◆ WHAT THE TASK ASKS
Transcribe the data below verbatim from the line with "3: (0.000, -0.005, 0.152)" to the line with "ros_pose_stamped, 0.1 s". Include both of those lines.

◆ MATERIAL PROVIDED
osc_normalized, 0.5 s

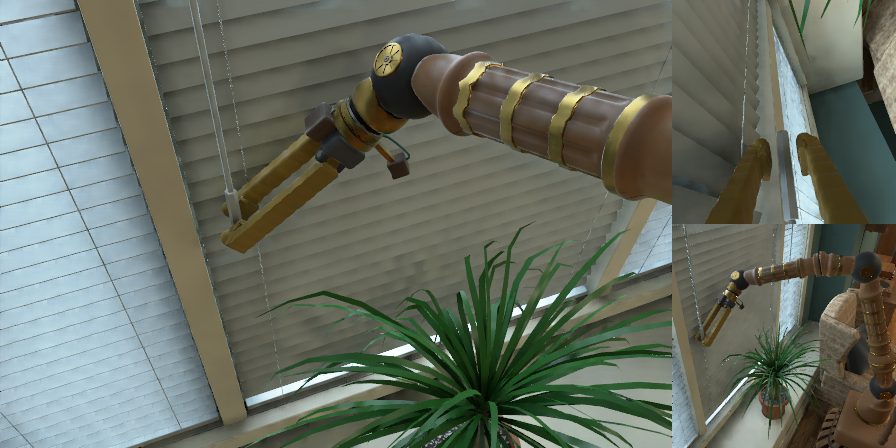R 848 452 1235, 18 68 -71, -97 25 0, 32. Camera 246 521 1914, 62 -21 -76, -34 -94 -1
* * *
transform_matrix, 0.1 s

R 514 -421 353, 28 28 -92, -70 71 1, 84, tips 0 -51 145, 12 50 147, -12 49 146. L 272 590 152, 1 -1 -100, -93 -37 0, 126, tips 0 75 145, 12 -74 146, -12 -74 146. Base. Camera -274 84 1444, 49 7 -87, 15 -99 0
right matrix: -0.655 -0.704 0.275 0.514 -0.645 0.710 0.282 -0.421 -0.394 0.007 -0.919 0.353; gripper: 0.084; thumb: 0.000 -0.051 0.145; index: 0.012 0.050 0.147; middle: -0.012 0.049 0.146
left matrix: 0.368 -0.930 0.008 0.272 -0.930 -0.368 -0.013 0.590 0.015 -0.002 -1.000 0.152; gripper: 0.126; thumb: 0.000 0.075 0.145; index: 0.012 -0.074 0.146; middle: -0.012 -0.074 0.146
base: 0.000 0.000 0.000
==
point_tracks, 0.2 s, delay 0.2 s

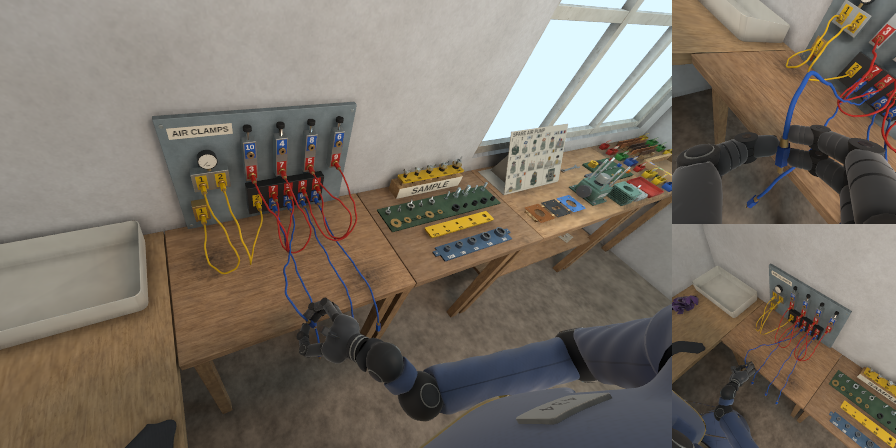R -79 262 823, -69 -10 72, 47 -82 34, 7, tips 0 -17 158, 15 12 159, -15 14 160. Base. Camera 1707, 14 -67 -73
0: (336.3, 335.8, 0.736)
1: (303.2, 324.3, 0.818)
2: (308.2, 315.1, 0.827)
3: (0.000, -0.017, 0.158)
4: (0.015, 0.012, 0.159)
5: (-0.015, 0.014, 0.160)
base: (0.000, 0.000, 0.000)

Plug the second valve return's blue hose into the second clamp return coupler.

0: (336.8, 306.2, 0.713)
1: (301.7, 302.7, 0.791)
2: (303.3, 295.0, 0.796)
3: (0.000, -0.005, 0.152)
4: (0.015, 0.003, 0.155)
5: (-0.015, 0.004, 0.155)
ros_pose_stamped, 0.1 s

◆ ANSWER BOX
3: (0.000, -0.005, 0.152)
4: (0.015, 0.003, 0.155)
5: (-0.015, 0.004, 0.155)
ros_pose_stamped, 0.1 s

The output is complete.